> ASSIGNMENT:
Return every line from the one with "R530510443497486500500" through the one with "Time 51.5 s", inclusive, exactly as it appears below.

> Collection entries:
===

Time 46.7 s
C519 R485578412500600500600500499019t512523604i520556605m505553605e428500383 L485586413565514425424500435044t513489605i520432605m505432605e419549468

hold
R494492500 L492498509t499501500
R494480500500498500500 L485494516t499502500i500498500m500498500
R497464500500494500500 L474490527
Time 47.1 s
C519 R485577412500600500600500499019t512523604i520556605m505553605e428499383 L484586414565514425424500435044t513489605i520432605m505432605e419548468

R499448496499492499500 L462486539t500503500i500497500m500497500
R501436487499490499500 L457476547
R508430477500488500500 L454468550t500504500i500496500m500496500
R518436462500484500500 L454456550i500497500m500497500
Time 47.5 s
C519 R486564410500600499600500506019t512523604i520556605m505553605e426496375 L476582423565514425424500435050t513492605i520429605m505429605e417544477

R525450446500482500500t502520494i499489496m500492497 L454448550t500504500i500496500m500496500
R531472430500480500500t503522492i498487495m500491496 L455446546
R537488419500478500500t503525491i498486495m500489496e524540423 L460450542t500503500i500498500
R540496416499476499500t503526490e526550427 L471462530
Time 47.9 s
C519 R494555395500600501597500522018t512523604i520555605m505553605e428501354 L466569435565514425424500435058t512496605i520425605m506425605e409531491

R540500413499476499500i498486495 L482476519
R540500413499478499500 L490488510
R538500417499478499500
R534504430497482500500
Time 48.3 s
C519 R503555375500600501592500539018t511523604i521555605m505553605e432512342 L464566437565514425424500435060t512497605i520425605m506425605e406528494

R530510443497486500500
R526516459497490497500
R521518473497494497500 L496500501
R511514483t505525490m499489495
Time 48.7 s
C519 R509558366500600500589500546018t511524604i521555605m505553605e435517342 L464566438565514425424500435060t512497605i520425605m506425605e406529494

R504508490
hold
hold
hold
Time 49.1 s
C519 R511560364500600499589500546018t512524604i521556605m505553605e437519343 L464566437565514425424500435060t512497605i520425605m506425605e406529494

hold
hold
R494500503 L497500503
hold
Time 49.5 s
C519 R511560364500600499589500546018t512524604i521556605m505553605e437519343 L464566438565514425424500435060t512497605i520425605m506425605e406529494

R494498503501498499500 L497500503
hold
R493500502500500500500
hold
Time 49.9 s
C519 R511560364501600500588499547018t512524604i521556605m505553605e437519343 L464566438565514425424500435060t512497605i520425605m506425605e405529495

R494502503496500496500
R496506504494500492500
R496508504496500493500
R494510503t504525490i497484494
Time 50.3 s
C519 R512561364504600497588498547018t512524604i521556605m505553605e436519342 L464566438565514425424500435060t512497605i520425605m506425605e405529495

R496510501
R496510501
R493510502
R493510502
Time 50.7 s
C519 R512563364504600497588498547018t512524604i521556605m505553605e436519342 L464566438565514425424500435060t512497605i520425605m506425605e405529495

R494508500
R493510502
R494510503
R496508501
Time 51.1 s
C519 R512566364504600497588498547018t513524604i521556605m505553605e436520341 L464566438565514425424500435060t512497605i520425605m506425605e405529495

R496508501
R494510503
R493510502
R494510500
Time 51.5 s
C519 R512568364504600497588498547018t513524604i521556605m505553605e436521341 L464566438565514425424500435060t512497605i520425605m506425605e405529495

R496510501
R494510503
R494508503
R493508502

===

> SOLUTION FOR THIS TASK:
R530510443497486500500
R526516459497490497500
R521518473497494497500 L496500501
R511514483t505525490m499489495
Time 48.7 s
C519 R509558366500600500589500546018t511524604i521555605m505553605e435517342 L464566438565514425424500435060t512497605i520425605m506425605e406529494

R504508490
hold
hold
hold
Time 49.1 s
C519 R511560364500600499589500546018t512524604i521556605m505553605e437519343 L464566437565514425424500435060t512497605i520425605m506425605e406529494

hold
hold
R494500503 L497500503
hold
Time 49.5 s
C519 R511560364500600499589500546018t512524604i521556605m505553605e437519343 L464566438565514425424500435060t512497605i520425605m506425605e406529494

R494498503501498499500 L497500503
hold
R493500502500500500500
hold
Time 49.9 s
C519 R511560364501600500588499547018t512524604i521556605m505553605e437519343 L464566438565514425424500435060t512497605i520425605m506425605e405529495

R494502503496500496500
R496506504494500492500
R496508504496500493500
R494510503t504525490i497484494
Time 50.3 s
C519 R512561364504600497588498547018t512524604i521556605m505553605e436519342 L464566438565514425424500435060t512497605i520425605m506425605e405529495

R496510501
R496510501
R493510502
R493510502
Time 50.7 s
C519 R512563364504600497588498547018t512524604i521556605m505553605e436519342 L464566438565514425424500435060t512497605i520425605m506425605e405529495

R494508500
R493510502
R494510503
R496508501
Time 51.1 s
C519 R512566364504600497588498547018t513524604i521556605m505553605e436520341 L464566438565514425424500435060t512497605i520425605m506425605e405529495

R496508501
R494510503
R493510502
R494510500
Time 51.5 s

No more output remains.